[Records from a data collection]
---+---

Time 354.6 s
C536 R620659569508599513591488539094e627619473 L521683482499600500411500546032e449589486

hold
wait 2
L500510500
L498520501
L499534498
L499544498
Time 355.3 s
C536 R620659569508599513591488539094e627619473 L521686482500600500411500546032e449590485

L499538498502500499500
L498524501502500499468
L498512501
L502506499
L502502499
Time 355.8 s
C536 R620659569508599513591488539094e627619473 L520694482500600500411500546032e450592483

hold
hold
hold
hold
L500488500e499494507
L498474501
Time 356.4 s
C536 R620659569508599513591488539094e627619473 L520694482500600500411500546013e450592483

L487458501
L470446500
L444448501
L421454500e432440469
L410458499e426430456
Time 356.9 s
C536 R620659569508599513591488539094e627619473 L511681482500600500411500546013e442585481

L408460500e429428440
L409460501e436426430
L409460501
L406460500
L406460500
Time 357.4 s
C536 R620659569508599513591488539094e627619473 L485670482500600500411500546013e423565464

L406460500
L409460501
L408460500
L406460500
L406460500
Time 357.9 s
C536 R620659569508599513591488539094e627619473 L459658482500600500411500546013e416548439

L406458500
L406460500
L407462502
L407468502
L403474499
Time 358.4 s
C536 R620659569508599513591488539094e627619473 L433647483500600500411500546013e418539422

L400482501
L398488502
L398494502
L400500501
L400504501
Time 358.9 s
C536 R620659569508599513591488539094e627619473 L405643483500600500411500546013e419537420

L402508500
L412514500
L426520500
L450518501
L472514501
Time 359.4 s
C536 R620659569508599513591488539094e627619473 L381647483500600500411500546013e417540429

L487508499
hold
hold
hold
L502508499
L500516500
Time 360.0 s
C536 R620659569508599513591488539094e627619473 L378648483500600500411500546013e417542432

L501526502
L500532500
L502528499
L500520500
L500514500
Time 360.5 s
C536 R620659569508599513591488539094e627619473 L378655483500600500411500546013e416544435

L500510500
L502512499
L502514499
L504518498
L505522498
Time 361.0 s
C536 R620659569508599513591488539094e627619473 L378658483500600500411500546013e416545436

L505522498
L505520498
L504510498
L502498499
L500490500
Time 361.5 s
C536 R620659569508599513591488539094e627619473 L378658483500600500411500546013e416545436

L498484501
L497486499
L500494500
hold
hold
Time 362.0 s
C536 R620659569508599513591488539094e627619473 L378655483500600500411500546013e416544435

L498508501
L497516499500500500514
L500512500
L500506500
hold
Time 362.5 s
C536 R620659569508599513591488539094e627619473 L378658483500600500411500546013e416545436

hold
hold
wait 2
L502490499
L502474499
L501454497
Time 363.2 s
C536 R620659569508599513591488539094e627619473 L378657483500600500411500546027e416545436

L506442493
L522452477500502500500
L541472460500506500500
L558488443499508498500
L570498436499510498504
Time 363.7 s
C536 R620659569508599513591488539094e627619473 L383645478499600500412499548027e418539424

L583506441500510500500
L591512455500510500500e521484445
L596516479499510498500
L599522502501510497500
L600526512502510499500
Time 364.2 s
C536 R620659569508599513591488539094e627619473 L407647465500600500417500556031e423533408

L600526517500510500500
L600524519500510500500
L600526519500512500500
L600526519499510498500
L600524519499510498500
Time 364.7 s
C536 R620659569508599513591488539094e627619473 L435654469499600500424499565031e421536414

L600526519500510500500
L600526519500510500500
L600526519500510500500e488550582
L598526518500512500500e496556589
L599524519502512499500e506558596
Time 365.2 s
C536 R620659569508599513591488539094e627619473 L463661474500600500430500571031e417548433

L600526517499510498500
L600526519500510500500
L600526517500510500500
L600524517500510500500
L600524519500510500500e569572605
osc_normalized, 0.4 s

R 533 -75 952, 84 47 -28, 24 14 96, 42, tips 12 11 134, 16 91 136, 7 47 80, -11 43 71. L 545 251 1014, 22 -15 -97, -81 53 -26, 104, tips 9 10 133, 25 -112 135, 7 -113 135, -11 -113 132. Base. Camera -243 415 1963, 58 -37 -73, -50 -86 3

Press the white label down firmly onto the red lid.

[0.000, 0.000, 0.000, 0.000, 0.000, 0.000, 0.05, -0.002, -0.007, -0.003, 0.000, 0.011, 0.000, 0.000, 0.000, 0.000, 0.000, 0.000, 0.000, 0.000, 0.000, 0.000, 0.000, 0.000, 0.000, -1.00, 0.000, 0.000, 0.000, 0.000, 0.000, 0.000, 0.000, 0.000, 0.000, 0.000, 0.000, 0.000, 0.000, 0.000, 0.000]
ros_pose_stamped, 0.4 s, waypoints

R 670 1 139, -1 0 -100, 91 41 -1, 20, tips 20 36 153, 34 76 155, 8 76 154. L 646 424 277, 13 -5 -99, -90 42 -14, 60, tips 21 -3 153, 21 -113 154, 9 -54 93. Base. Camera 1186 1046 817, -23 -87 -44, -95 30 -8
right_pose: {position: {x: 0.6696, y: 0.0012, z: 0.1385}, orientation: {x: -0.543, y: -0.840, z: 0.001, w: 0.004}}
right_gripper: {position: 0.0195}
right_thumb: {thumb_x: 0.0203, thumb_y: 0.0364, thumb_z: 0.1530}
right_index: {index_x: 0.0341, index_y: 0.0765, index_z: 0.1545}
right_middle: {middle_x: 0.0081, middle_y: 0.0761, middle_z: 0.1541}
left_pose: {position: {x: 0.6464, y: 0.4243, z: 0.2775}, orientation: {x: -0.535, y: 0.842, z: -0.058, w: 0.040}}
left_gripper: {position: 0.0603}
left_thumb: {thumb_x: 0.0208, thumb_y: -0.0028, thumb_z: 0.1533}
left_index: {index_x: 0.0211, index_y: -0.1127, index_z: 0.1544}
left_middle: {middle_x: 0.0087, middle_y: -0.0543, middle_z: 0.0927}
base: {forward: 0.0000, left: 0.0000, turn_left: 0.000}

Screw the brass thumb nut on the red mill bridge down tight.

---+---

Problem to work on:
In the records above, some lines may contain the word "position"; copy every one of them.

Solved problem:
right_pose: {position: {x: 0.6696, y: 0.0012, z: 0.1385}, orientation: {x: -0.543, y: -0.840, z: 0.001, w: 0.004}}
right_gripper: {position: 0.0195}
left_pose: {position: {x: 0.6464, y: 0.4243, z: 0.2775}, orientation: {x: -0.535, y: 0.842, z: -0.058, w: 0.040}}
left_gripper: {position: 0.0603}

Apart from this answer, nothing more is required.